基本事項
はんだごてが動作しない場合の対処法です。少しでも加熱する場合は、はんだごてでハンダが溶けないのページをご覧ください。はんだ付けやはんだごてに関する問題の多くは、不適切な使用方法が原因です。自身に原因がないか、はんだ付けのベストプラクティスを確認してください。
最近はんだごてを硬い場所に落とした場合、ヒーターが損傷している可能性があります。はんだごて先が曲がっている場合は交換してください。はんだごて先が緩んでいる場合は、差し直してください。交換可能なはんだごて先にはヒーターが内蔵されているものがあり、はんだごて先が外れると加熱しない場合があります。
電源の不具合
マルチメーターを使用して、はんだごてに必要な電力が供給されているか確認してください。電源コンセントの不具合、フューズ切れ、ブレーカーの作動などが原因の可能性があります。特に使用している電源タップのブレーカーが落ちていないか、その他の不具合がないか確認してください。
さらに、ケーブルとプラグに損傷がないか確認してください。ほつれ、露出したワイヤリング、曲がったプラグの端子は危険ですので、ケーブルを交換して対処する必要があります。コードを揺らしてみて、接触不良がないか確認してください。
設定の不備
多くのはんだごては温度調節が可能です。使用しているはんだごてにこの機能がある場合は、作業対象のハンダや部品に対して温度が正しく設定されているか確認してください。
- 有鉛ハンダを使用している場合は300 ℃(約570 ℉)に設定してください。
- 無鉛ハンダを使用している場合は375 ℃(約700 ℉)に設定してください。
作業内容に応じて、これらの値を多少調整する必要があるかもしれません。金属製コネクタ、太いワイヤリング、パワー抵抗などの熱容量が大きい部品は、良好なはんだ付けを行うために高い温度が必要です。小さな部品、特に表面実装部品は、熱による損傷を防ぐために低い温度が必要です。

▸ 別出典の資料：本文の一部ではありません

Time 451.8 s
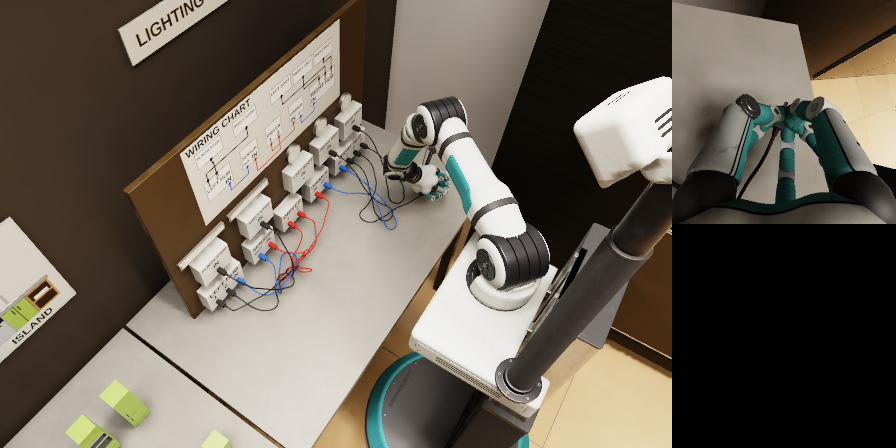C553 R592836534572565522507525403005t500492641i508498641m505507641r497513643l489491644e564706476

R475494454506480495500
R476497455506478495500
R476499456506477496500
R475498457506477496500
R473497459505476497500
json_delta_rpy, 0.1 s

無鉛ハンダは融点が高く、有鉛ハンダよりも作業の許容範囲が狭いですが、人体や環境に対してより安全です。
電源スイッチの不具合
デバイスが加熱しない、または反応がない場合は、以下の手順を実行してください。
- はんだごての接続を外し、十分に冷えていることを確認します(少しでも温かくなる場合は、これが原因ではない可能性があります)。

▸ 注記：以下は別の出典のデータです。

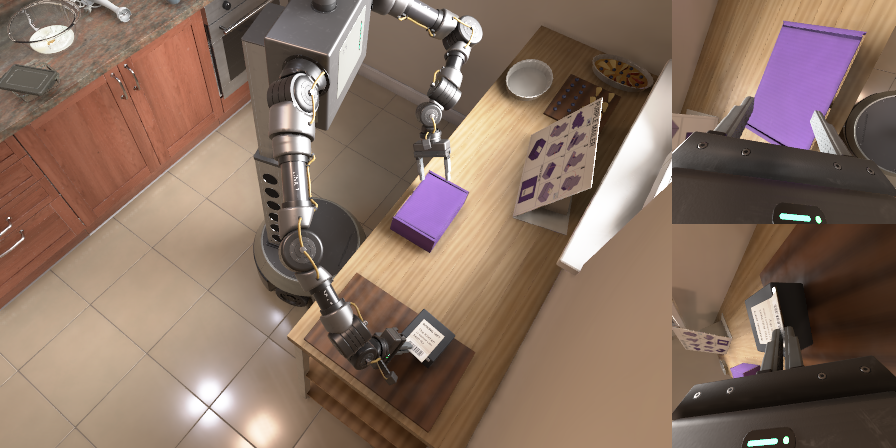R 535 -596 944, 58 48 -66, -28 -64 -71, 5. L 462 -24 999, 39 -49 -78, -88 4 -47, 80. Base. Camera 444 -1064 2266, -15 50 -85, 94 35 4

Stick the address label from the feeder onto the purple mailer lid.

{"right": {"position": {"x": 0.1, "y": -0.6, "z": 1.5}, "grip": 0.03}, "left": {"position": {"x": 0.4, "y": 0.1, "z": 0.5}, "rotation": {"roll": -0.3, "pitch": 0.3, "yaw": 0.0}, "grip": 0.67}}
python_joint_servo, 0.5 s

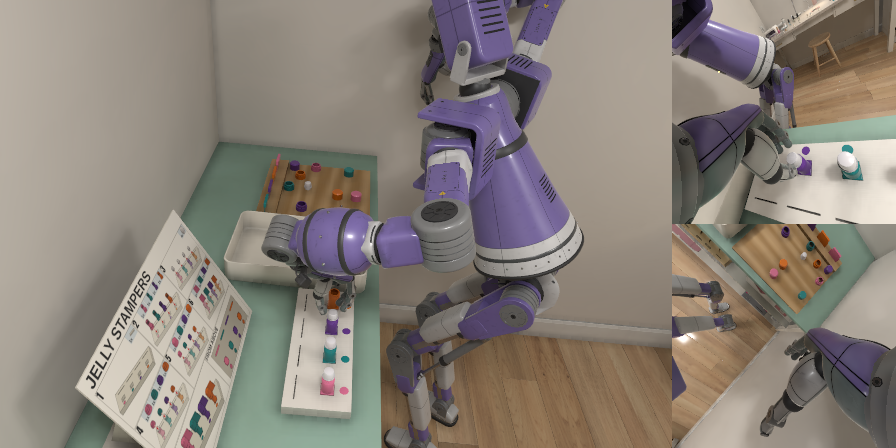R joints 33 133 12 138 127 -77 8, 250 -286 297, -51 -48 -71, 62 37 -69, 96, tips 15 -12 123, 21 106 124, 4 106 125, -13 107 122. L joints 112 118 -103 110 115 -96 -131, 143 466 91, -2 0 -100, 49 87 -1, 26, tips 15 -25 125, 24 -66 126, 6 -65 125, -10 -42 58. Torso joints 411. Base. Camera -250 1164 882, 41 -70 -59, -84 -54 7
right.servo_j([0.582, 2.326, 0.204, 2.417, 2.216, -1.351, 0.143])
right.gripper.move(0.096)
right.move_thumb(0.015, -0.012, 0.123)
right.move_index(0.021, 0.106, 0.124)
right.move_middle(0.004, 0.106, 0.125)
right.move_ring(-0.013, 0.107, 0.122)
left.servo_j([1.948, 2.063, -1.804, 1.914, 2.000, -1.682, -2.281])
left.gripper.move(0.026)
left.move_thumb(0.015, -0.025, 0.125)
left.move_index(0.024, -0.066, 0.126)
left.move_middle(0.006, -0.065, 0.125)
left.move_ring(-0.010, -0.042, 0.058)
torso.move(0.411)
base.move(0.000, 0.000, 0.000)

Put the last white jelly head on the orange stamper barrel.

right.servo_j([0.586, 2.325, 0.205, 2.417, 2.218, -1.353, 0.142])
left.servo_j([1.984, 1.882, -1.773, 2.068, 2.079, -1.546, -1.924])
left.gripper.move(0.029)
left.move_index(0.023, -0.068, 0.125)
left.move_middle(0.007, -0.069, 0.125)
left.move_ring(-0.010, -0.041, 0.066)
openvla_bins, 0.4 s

- 電源スイッチを点検できる状態まではんだごてを分解します。
- 電源スイッチへ繋がるワイヤリングと接続点に損傷がないか点検します。
- 電源スイッチ自体に損傷がないか点検します。マルチメーターを使用して動作を検証してください。
- 必要に応じて、スイッチを交換します。
ヒーターの不具合
はんだごて内部のヒーターが焼き切れたり、故障したりすることがあります。はんだごて先を取り外し、ヒーターにひび割れや損傷がないか確認して、必要に応じて交換してください。損傷が見当たらない場合は、はんだごてを分解してヒーターを交換してください。
カートリッジ式のはんだごてを使用している場合は、はんだごて先のカートリッジを交換してみてください。はんだ付けステーションによっては、ヒーターが故障するとエラーが表示されるものもあります。
温度制御の不具合
はんだごての温度制御機能は、センサーまたは制御機能自体が故障する可能性があります。
高品質なはんだごては、温度制御の原理に基づいて動作します。これらには、はんだごて先を加熱する部分にセンサー(通常は熱電対)が内蔵されており、電子制御が熱電対の信号を使用して、はんだごて先温度を設定値に合わせます。
熱電対が損傷しているか、ワイヤリングが故障していると、はんだごてが加熱しないことがあります。制御回路自体が問題である可能性もあります。別の制御板を入手できない場合や、基板レベルの修理を行う準備ができていない場合、これらは致命的な問題となります。ヒーター部分を交換すれば、新しいヒーターと新しいセンサーの両方を手に入れることができるため、これを試すことができます。